The view from my hotel room was so ruggedly beautiful, I kept expecting the Riders of Rohan to go charging by at any moment.


If you’re scratching your head and staring at your globe right now, don’t feel bad: with a population of only 1.2 million and a total area of around 6,000 square miles, the Kingdom of Swaziland is among the smallest countries in Africa. Even among those who are aware of its existence, it can be easy to overlook when traveling. But for a tiny place it can pack a mighty punch! (Or so I’m told.) There are many things to do in Swaziland! Game drives! Bungee jumping! ATV safaris! Birdwatching! Horseback riding! Abseiling! Potholing!

I have no idea what those last two are, and also, I did none of those things. Well … I did birdwatch a bit, from the comfort of my deck chair next to my hotel’s tiny-but-lovely swimming pool. Swaziland is completely gorgeous, and I fully support fellow travelers doing as many of these economic-growth-supporting tourism activities as possible, but for me, my Marvelous Things To Do in Swaziland list consisted entirely of …

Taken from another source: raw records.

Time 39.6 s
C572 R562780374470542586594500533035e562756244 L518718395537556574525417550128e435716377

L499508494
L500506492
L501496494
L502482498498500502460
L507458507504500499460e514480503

1. Absolutely nothing. This may come as a shock to none some of you, but I’m a bit of an overzealous competitive type-A lunatic at times. I’m not high energy in the way an Australian Shepherd dog may be, but I’m cognitively restless, constantly leaping from one problem to the next in my mind, considering all contingencies. I tend to take on more than any sane person would. I can have trouble forcing myself to relax. I can demonstrate this in one simple anecdote: my senior year of college, my two best friends and I took a spring break trip to Las Vegas, a city that delights in its own meaningless hedonism and cheerily spits on responsibility. One afternoon, we were all super hungover a smidge tired, so we adjourned to our hotel to nap and refresh before another night of male strippers and cocktails at Tao Nightclub.

If you had quietly crept into my room that afternoon, you would have found me sunk to my clavicle in a deep marble bathtub, the lights dimmed, mounds of efflorescent bubbles forming miniature landscapes across the water’s surface, a Norah Jones playlist drifting from my laptop speakers, a mass of honey-blonde hair piled in a haphazard though sensuous topknot atop my head, a stemmed glass of chilled Reisling in one hand … and the other holding a soggy paperback copy of writer/Sudanologist Alex de Waal’s Famine Crimes: Politics & The Disaster Relief Industry. An eye-meltingly bright orange highlighter was clenched in my teeth. Every so often, I’d set my reading down and lurch sideways, sloshing steamy scented water onto the gold-and-cream tiled floor, so I could hit the “refresh” button on my laptop and see if my applicant status with the Peace Corps had changed yet. My friends and I had pledged on pain of death and banishment that we would not discuss – nay, acknowledge the existence of – our undergraduate dissertations while on vacation, but there was always more work to be done, right? I had at least another 20,000 words worth of term papers to write. No one had to know I was throwing away my vacation on them.

I had no “off” switch.

I tell you all this to make a simple point: relaxing and letting the world go by has never come easily to me. However, Peace Corps taught me patience, and helped me learn that if I didn’t calm down once in awhile I would probably go completely insane and pop like an overfilled water balloon. The past two months have been an incredible ride, but also a very busy one; I will have no other other opportunity to chill in quite this way, I imagine, until I come skidding to an abrupt halt in the US at the very end of this month. (And even there, it’s a brief break to breathe before the dreaded PhD program applications start.) So in Mbabane, I gave myself time to regenerate energy and reflect on my experiences so far. I sat by the pool. I watched the birds. I read two books from start to finish. I dabbed tea tree oil on the innumerable cuts/scrapes/scratches/bruises/minor flesh wounds that had resulted from me getting royally thrashed about in the shark cage (moderately rough seas that day.) I drank Diet Coke and inconspicuously watched other people play chess.

I loved every minute of it.

After the heady adrenaline rush of a long adventure, I strongly suggest you do the same.